Благопристойности ничто не нарушало.Но Белосельский был не раз бедам начало.
Вдруг посыпались шутки даже и не двусмысленно-прозрачные, а прямо набело и наголо. В публике удивление и смущение. Дамы, многие, вероятно, по чутью, чувствуют что-то неловко и неладно. Действие переходит со сцены на публику: сперва слышен шепот, потом ропот. Одним словом, театральный скандал в полном разгаре. Некоторые мужья, не дождавшись конца спектакля, поспешно с женами и дочерьми выходят из залы. Дамы, присутствующие тут без мужей, молодые вдовы, чинные старухи следуют этому движению. Зала пустеет.

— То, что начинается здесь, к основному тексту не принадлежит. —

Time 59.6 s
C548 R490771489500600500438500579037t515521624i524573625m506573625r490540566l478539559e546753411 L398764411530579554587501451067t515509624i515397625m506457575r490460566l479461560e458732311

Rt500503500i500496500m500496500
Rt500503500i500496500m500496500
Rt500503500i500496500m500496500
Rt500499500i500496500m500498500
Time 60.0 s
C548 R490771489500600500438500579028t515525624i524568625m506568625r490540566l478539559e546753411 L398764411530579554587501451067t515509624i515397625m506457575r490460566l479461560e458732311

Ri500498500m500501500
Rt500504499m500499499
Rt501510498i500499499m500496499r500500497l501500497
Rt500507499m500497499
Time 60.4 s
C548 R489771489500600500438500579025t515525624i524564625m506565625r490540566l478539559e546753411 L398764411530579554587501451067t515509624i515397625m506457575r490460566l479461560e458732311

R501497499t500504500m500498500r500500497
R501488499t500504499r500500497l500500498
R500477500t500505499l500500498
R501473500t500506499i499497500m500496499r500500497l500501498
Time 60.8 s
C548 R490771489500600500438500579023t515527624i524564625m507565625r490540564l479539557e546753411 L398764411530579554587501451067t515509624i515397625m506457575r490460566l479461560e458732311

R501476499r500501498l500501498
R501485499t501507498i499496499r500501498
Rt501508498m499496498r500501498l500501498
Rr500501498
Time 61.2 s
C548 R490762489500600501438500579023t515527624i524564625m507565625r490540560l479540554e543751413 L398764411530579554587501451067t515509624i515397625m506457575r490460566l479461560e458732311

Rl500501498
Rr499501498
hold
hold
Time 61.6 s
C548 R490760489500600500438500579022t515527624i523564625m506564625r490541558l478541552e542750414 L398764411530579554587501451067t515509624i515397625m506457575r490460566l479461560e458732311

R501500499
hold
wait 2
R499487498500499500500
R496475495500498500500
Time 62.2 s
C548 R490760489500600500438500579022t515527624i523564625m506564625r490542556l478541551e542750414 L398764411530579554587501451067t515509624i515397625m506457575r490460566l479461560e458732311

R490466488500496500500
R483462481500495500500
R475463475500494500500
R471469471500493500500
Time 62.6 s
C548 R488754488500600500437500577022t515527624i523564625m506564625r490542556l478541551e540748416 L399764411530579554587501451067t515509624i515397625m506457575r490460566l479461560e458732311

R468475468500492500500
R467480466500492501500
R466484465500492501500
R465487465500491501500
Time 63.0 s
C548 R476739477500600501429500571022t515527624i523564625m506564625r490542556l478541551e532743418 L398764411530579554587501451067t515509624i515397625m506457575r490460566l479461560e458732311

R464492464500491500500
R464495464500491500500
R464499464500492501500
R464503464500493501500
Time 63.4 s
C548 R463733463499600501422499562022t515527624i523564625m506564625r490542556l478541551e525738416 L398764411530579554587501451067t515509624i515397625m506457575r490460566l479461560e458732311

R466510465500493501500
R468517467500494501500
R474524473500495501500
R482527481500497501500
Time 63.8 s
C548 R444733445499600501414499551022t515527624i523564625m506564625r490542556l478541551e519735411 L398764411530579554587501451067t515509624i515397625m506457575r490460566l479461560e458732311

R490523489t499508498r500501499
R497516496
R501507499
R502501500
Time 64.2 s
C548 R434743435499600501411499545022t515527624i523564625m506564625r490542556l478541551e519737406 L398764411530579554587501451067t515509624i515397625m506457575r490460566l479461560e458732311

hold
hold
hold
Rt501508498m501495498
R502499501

Слухи об этом представлении доходят до Петербурга и до правительства. Спустя недели две (тогда не было ни железных дорог, ни телеграфов), князь Белосельский тревожно вбегает к Карамзину и говорит ему: "Спаси меня: император (Павел Петрович) повелел, чтобы немедленно прислали ему рукопись моей оперы. Сделай милость, исправь в ней все подозрительные места; очисти ее, как можешь и как умеешь". Карамзин тут же исполнил желание его. Очищенная рукопись отсылается в Петербург. Немедленно в таком виде, исправленную и очищенную, предают ее, на всякий случай, печати. Все кончилось благополучно: ни автору, ни хозяину домашнего спектакля не пришлось быть в ответственности»{23}.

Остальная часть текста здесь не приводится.